不是淋巴,一來手肘內側淋巴少,二來身體其他部位沒有相似病症﹔不是心理作用,因為確確實實有個小指頭大的腫塊卡在那邊﹔不是併發,因為我最近沒啥病狀;不是衝撞,因為沒有任何皮膚的損傷。

女醫生困惑地自問自答了十分鐘,從手肘摸到我的頸項,再從肩膀壓到腋下﹔看著她眉頭皺起又放開,我忍不住為自己莫名其妙的病徵慚愧了起來,好像我的求診是種錯誤的抉擇。女醫生後來放棄掙扎宣布投降,她說她真的不知道皮膚下躲著什麼,建議我朝外科走走。

好吧,反正信服專業嘛,我換了一個方向來到外科診療室。外科人山人海和內科對比強烈,只有一戶掛著住院醫師招牌的房間門可羅雀,而櫃檯人員大概非常懂得資源平均分配的道理,刻意把我安排入最冷門的這間。

所謂量少質精服務「好」,診療醫師沒有辜負這點,我才開門就可以感受他歡迎病人的青春活力有多麼奔放,不但嘻嘻哈哈沒半點架子,觸按我腫塊時的全神貫注和興致高昂,更讓人懷疑他是不是誤把這當成PS2搖桿上的按鈕A。而在一陣連發攻擊後,他非常心滿意足的告訴我,他也不知道這是什麼,但如果我真的很想解惑,可以動動手術剝出來看結果。我愣了一下,想確定自己沒有聽錯,雖然本來就有「手術」的心理準備,但是從他嘴裡吐出這兩個字還真是一點威嚴也沒有,倒是很像虛擬遊戲的延伸,或是屠夫殺豬的操練,只不過這回躺在砧板上的不是豬肉也不是怪獸,而是活生生的敝人小妹我。
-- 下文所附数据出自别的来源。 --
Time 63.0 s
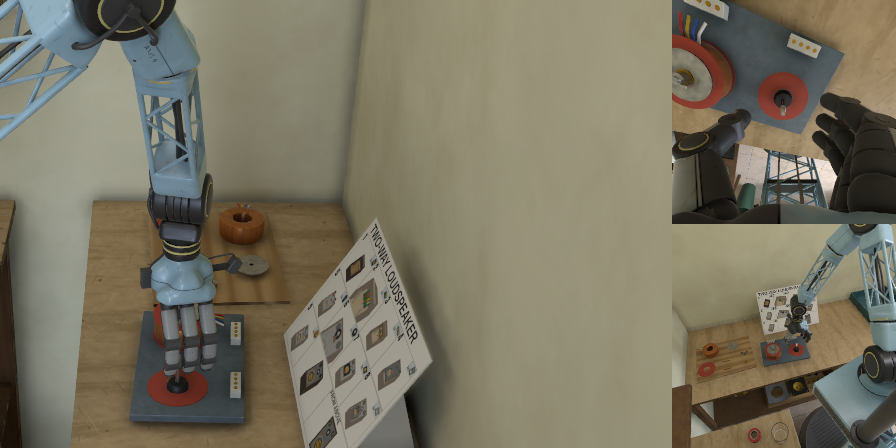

於是我拎著手術同意書,看年輕醫生以異常清楚和誇張的嘴形講著「切、除、化、驗、手、術」,並且不斷重複「一個多小時後就可以回家休息喔」之類與手術不相干,還明顯是拿來騙小孩打針不痛的內容,突然陷入一種到底是我動「手術」,還是你入最後一關打惡魔的荒唐感受。

我關上門,離開診間,望著亮晃晃的走廊,有種獨入空白的孤寂:冰白的瓷磚、雪白的醫生袍、雲白的棉花棒、蒼白的消毒藥,還有一張接著一張,無止無盡鬱鬱地白色容顏。然而一旦我離開白色巨塔,外頭光照得刺眼而綠樹明媚,眼睛便不自覺地想逃回蒼白世界。

恍然大悟,白色巨塔的驚駭之處原來不在於深處的陰影或幽暗,而是它以那麼不可能的姿態絕對地白,讓我們錯以為非白者是種難堪,有必要被洗除、清却、漂淡。所以我們接受剖開、吞食藥丸、任憑麻醉,迷戀手術燈格相互反照的虹光,以及銀刀銅鎳碰撞的清亮。我們入了巨塔,我們膜拜理性,我們遺忘身體的多彩,我們頌讚人為的奇異恩典。

裡頭是冰冷的白色巨塔,外頭是斷裂的花花世界,如今我卡在身體的疆域裡,無路進退。